In theory, yes. But the reality, nobody does that unless an error is apparent and needs to be investigated. The vast majority of calculations in Excel spreadsheets are done using cumbersome, multi-line, unreadable formulas that try to pack as much logic as possible into one expression. Such obscure formulas are the main reason why lots of business-critical Excel spreadsheets contain grave errors, many of which are are never discovered.


It is like programming, there are people that keep doing goto and methods that take two screens in Excel, and there are those that bothered to learn lambda, powerquery and addons.


The fact that you had to use so many big words to explain why spreadsheets aren't a good way for users to "write some numbers here and then calculate some numbers from those first numbers over here" says to me that your definition of "good" varies a fair bit from the definition these users are using.

Joins are great and relational databases are super useful but these peoples' problems are 99% solved by "store a list, maybe do some arithmetic."


Spreadsheets provide a spatial mapping (cells) to represent data transformations over time. Users are more comfortable working w/ spatial paradigms, as humans have a better sense of location in space than in time. Thinking in terms of "transformations over time" is difficult to reason about, specially in programming.


The point about spatial representation is spot on. The problem is that in Excel calculations tend to be presented as huge unreadable formulas with no intermediate steps. Thus the spatial representation actually only covers the first and the last step, but rarely something in between.


sometimes all you have is a hammer and a screw though. Not everyone is a computer scientist.


Sometimes I want to do something quickly, and I dump 20,000 rows from a db query into csv/excel and fiddle. Tableau is often nicer for pure visualisations.

The downside is that something useful you make keeps getting extended and added on to. It is hard to identify when you should switch and do that extra work to move it. And then, you know, tech debt forevs


I don't know why we think the user is some child and try to abstract away any and all complexity from their job, which ends up leading to some proprietary solution with huge inefficiencies somewhere compared to a flat file and a script in python or R. Software like excel is often seen as a way to do stuff you could do in R but without having to write code.

Imo that thinking is wrong because it makes this assumption that doing anything at all with a gui is easy and frictionless. I don't know how to do anything in excel. If I have to look up how to make a plot in excel, I will have to find some article on the internet of how to do that in my particular excel version. Excel is tough software to use that only becomes easier after you spend time with it (hint hint, just like programming). If I don't know how to make a plot in R, I might also have to find an article. It's no different, no harder, usually easier in fact, to just do the job in R. All these common tasks in R or excel are all 5 min articles worth of information you have to cram in your head.

It's not hard to code, children do it. I'd love to see spreadsheet power users realize that they could be working with much simpler things like parsing plain text files with a few lines of code rather than trying to open some macro heavy spreadsheet on the shared network drive that takes 5 mins just to open on the work issued workstation.
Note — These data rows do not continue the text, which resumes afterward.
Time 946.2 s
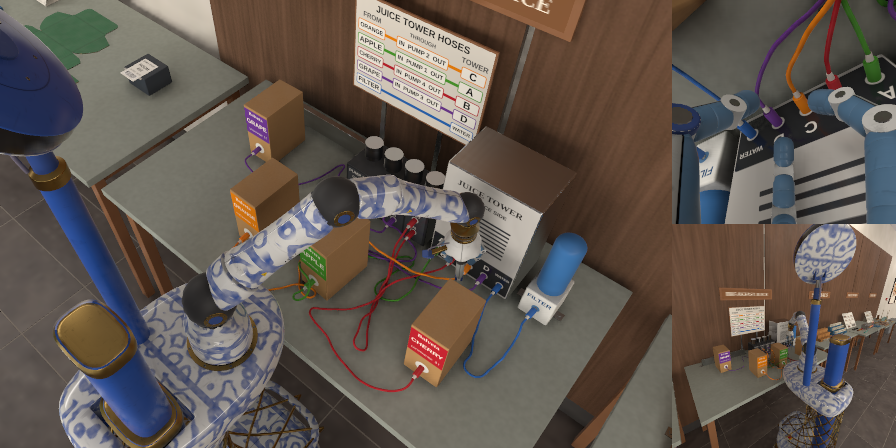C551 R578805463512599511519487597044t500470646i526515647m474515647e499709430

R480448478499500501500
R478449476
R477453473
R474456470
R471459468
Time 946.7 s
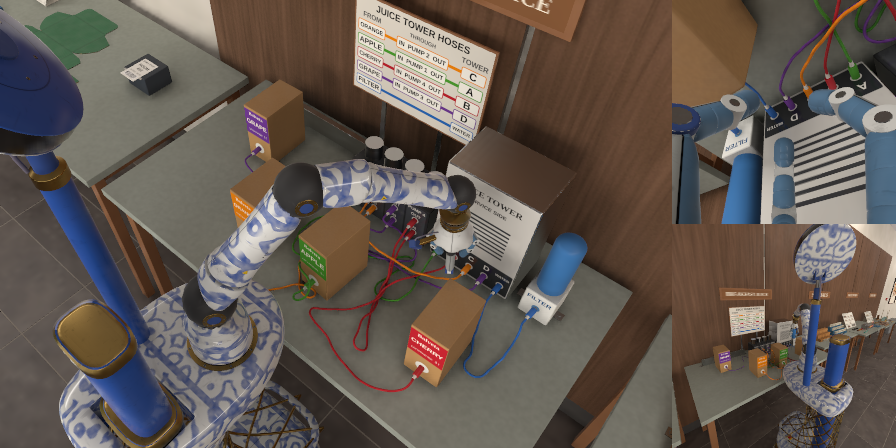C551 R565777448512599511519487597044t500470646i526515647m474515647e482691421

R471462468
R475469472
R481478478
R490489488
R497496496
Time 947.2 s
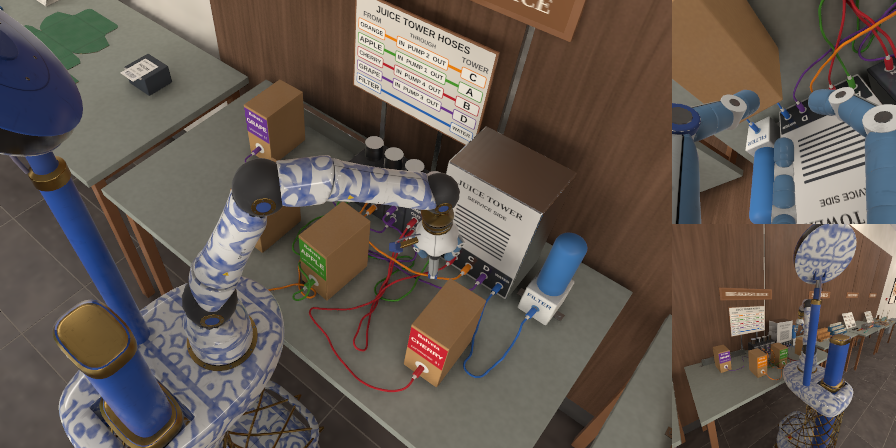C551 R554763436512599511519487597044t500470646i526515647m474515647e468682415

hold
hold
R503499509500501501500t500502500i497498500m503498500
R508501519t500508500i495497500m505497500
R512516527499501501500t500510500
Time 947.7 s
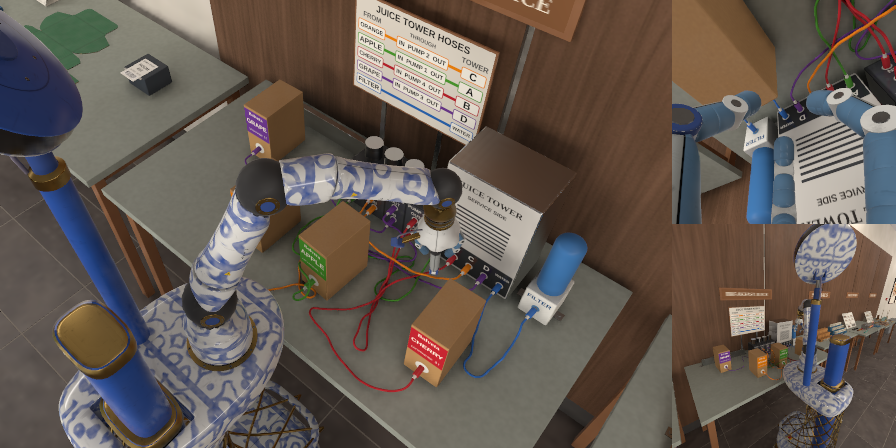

I'd guess it would be up to business programs and accounting programs and all these other college majors to actually teach classes in python and R, rather than what they do now which is teach classes in excel. Imo the entrenchment in excel is rooted in ignorance to other (often simpler) options available with python or R, than in any actual critical proprietary features offered by excel. Microsoft is probably pretty happy that their software is so baked into these different academic curriculums, keeping it alive in industry going forward for an entire working persons career after college.
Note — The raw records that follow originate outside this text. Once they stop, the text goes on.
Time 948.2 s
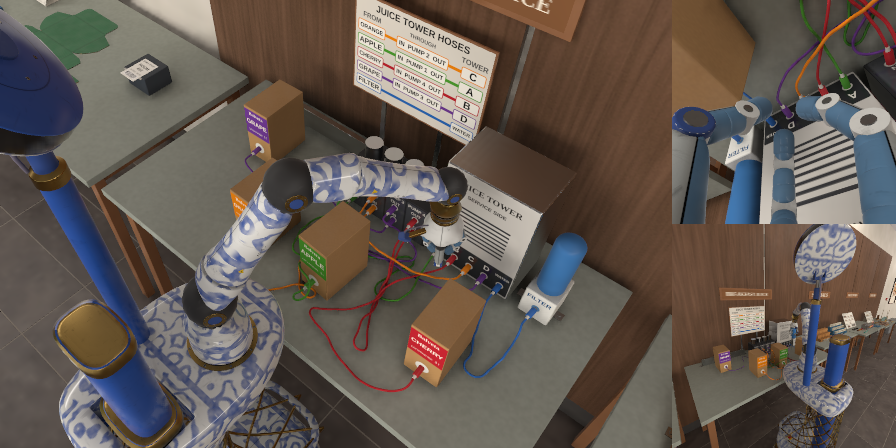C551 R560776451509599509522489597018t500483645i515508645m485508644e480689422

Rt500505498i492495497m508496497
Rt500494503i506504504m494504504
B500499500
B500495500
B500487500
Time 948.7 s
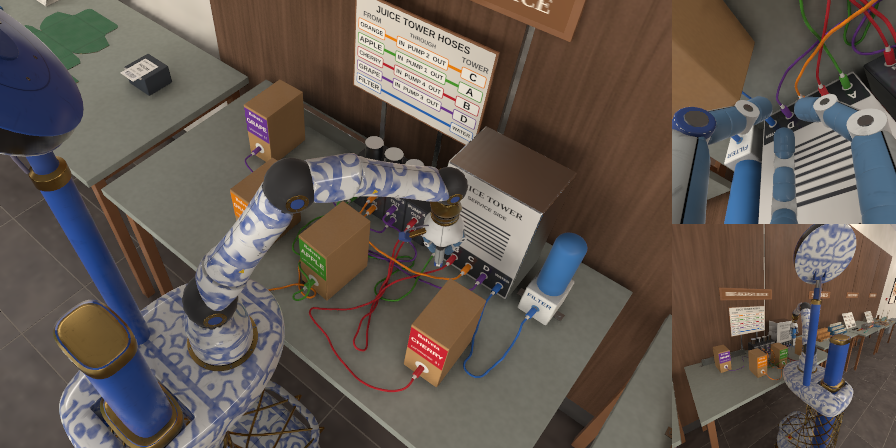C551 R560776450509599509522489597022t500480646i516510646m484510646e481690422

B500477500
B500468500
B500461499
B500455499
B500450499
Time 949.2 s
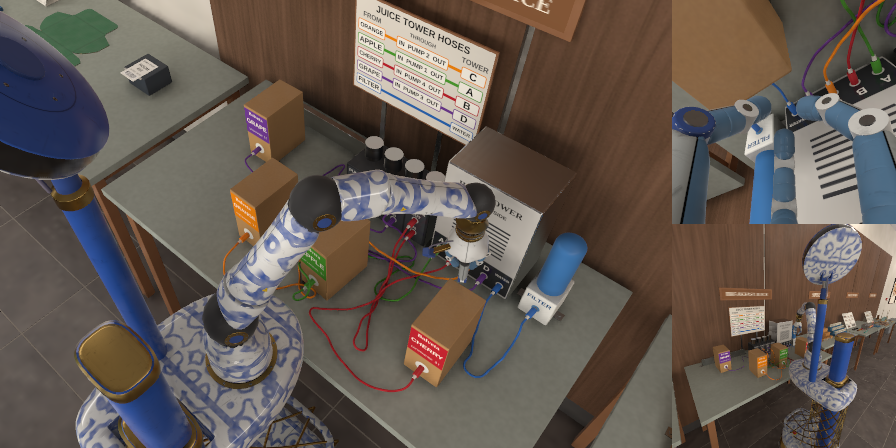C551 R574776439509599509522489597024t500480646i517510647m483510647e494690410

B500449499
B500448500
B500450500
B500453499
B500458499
People aren't learning excel because Universities are part of some Microsoft conspiracy. They are learning it themselves, or from each other.
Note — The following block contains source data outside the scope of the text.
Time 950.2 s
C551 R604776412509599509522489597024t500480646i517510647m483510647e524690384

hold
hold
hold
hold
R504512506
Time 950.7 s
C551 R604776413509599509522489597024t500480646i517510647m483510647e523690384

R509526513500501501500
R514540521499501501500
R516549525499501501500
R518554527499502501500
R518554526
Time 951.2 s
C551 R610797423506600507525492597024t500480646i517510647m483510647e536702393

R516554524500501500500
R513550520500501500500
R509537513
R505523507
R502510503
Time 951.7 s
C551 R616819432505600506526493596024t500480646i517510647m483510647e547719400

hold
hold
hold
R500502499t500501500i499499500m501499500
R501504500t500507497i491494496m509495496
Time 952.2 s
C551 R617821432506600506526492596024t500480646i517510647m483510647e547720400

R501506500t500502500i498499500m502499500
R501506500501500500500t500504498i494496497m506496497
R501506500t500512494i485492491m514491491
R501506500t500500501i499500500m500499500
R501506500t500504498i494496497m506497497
My mother self-learnt excel, first as a to-do list, then a money tracker, then she learned some simple equations to keep track of weekly spending.

How in R would someone do that? With a nice graphical view? I agree Excel has many many issues, but people use it because, in my experience, it super easy to use and in particular let's you easily mix data and code.


People are also learning excel because that's the only way to program in a big company without going through "official IT", which won't listen to what you have to say if you're not a $100 000 project they can offload to a third-party.


> People aren't learning excel because Universities are part of some Microsoft conspiracy. They are learning it themselves, or from each other.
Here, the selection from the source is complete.